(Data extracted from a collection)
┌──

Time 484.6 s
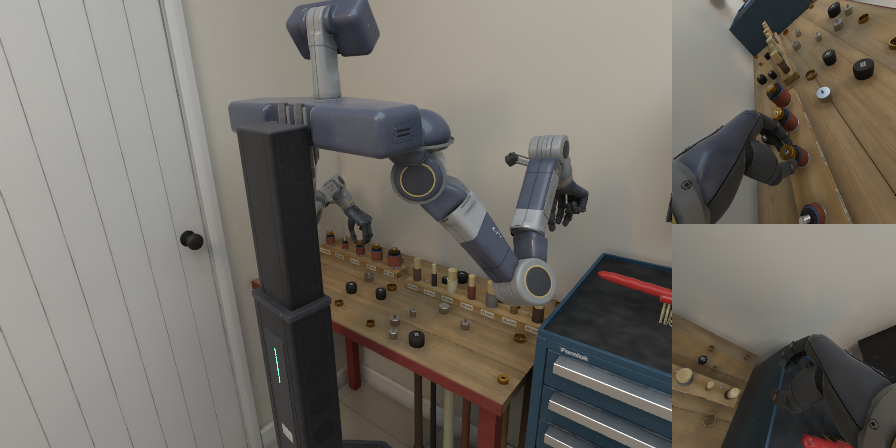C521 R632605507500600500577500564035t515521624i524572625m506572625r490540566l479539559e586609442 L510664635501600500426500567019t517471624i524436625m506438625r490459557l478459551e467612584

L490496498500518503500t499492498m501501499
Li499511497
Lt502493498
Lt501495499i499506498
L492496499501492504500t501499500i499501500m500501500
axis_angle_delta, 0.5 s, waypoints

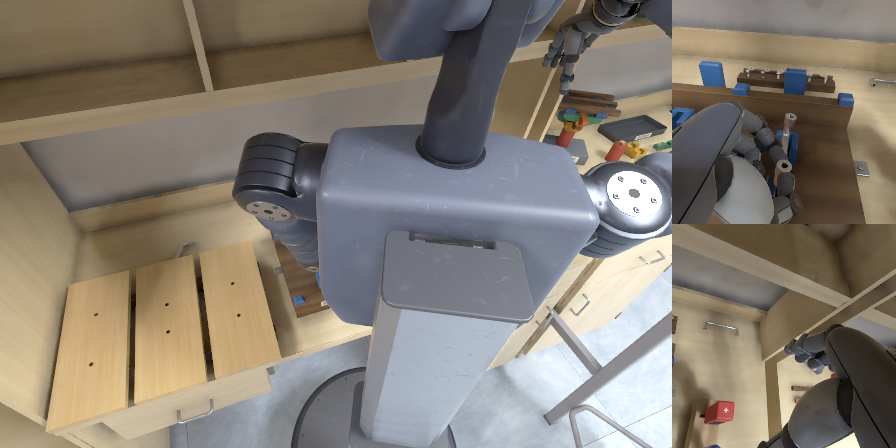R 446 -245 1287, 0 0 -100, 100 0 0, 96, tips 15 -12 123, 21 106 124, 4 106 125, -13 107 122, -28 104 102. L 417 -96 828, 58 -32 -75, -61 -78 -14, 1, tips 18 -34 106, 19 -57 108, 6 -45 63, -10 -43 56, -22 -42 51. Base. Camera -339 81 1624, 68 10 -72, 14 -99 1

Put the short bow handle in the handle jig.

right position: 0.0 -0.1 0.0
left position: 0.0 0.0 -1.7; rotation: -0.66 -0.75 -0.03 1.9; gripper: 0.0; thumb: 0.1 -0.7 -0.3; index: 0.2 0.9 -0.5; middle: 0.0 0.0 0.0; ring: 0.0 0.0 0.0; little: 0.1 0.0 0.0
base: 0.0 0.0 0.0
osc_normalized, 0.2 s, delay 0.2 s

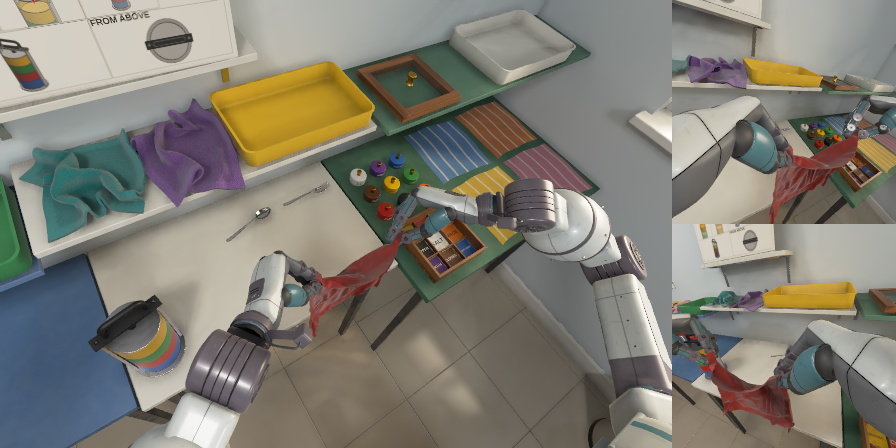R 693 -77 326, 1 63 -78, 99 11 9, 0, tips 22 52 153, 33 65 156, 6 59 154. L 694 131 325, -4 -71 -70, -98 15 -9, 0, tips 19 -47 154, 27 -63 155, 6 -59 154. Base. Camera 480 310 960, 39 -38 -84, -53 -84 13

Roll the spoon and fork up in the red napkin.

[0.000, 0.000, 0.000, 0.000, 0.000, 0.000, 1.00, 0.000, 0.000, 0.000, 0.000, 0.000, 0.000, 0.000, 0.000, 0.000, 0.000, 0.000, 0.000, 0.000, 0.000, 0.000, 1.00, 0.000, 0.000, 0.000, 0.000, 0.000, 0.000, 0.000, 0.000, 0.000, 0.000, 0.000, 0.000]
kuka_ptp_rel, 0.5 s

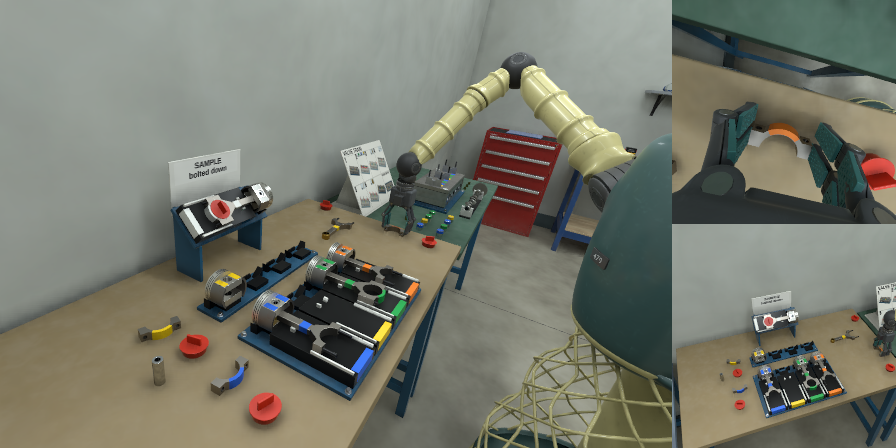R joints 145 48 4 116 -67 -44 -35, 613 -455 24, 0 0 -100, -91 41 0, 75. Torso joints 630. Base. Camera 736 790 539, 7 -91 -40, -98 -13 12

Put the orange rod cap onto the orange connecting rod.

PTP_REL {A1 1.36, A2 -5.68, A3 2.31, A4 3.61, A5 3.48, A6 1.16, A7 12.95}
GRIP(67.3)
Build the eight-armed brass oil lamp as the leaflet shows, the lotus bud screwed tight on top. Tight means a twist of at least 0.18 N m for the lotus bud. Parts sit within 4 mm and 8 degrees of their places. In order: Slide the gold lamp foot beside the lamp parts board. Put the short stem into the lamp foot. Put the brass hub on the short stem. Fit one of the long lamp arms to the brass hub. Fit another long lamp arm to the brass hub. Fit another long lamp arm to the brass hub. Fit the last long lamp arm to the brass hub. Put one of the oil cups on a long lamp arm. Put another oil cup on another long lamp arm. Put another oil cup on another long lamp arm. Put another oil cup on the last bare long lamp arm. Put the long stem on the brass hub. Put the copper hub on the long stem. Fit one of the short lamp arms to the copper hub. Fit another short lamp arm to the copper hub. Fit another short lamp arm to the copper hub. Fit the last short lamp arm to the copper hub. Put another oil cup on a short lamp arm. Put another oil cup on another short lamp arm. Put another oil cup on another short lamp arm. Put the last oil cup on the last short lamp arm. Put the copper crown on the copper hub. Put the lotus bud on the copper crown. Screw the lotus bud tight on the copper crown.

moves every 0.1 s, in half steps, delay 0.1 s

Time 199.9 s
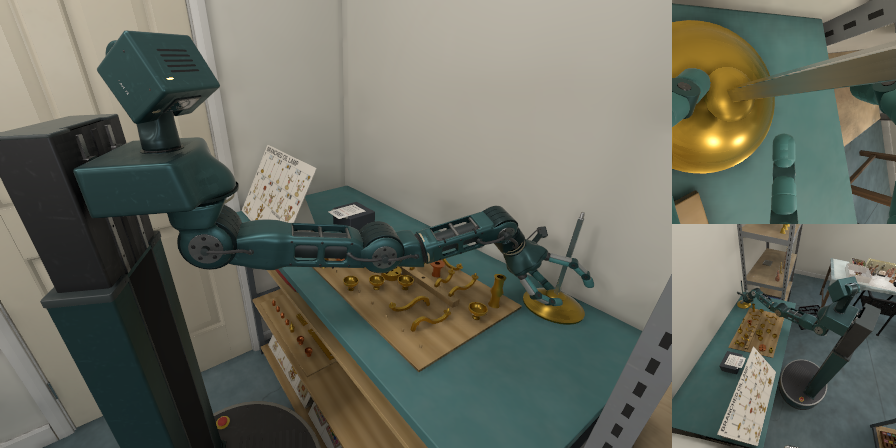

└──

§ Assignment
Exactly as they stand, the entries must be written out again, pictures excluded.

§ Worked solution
Time 484.6 s
C521 R632605507500600500577500564035t515521624i524572625m506572625r490540566l479539559e586609442 L510664635501600500426500567019t517471624i524436625m506438625r490459557l478459551e467612584

L490496498500518503500t499492498m501501499
Li499511497
Lt502493498
Lt501495499i499506498
L492496499501492504500t501499500i499501500m500501500
axis_angle_delta, 0.5 s, waypoints

R 446 -245 1287, 0 0 -100, 100 0 0, 96, tips 15 -12 123, 21 106 124, 4 106 125, -13 107 122, -28 104 102. L 417 -96 828, 58 -32 -75, -61 -78 -14, 1, tips 18 -34 106, 19 -57 108, 6 -45 63, -10 -43 56, -22 -42 51. Base. Camera -339 81 1624, 68 10 -72, 14 -99 1

Put the short bow handle in the handle jig.

right position: 0.0 -0.1 0.0
left position: 0.0 0.0 -1.7; rotation: -0.66 -0.75 -0.03 1.9; gripper: 0.0; thumb: 0.1 -0.7 -0.3; index: 0.2 0.9 -0.5; middle: 0.0 0.0 0.0; ring: 0.0 0.0 0.0; little: 0.1 0.0 0.0
base: 0.0 0.0 0.0
osc_normalized, 0.2 s, delay 0.2 s

R 693 -77 326, 1 63 -78, 99 11 9, 0, tips 22 52 153, 33 65 156, 6 59 154. L 694 131 325, -4 -71 -70, -98 15 -9, 0, tips 19 -47 154, 27 -63 155, 6 -59 154. Base. Camera 480 310 960, 39 -38 -84, -53 -84 13

Roll the spoon and fork up in the red napkin.

[0.000, 0.000, 0.000, 0.000, 0.000, 0.000, 1.00, 0.000, 0.000, 0.000, 0.000, 0.000, 0.000, 0.000, 0.000, 0.000, 0.000, 0.000, 0.000, 0.000, 0.000, 0.000, 1.00, 0.000, 0.000, 0.000, 0.000, 0.000, 0.000, 0.000, 0.000, 0.000, 0.000, 0.000, 0.000]
kuka_ptp_rel, 0.5 s

R joints 145 48 4 116 -67 -44 -35, 613 -455 24, 0 0 -100, -91 41 0, 75. Torso joints 630. Base. Camera 736 790 539, 7 -91 -40, -98 -13 12

Put the orange rod cap onto the orange connecting rod.

PTP_REL {A1 1.36, A2 -5.68, A3 2.31, A4 3.61, A5 3.48, A6 1.16, A7 12.95}
GRIP(67.3)
Build the eight-armed brass oil lamp as the leaflet shows, the lotus bud screwed tight on top. Tight means a twist of at least 0.18 N m for the lotus bud. Parts sit within 4 mm and 8 degrees of their places. In order: Slide the gold lamp foot beside the lamp parts board. Put the short stem into the lamp foot. Put the brass hub on the short stem. Fit one of the long lamp arms to the brass hub. Fit another long lamp arm to the brass hub. Fit another long lamp arm to the brass hub. Fit the last long lamp arm to the brass hub. Put one of the oil cups on a long lamp arm. Put another oil cup on another long lamp arm. Put another oil cup on another long lamp arm. Put another oil cup on the last bare long lamp arm. Put the long stem on the brass hub. Put the copper hub on the long stem. Fit one of the short lamp arms to the copper hub. Fit another short lamp arm to the copper hub. Fit another short lamp arm to the copper hub. Fit the last short lamp arm to the copper hub. Put another oil cup on a short lamp arm. Put another oil cup on another short lamp arm. Put another oil cup on another short lamp arm. Put the last oil cup on the last short lamp arm. Put the copper crown on the copper hub. Put the lotus bud on the copper crown. Screw the lotus bud tight on the copper crown.

moves every 0.1 s, in half steps, delay 0.1 s

Time 199.9 s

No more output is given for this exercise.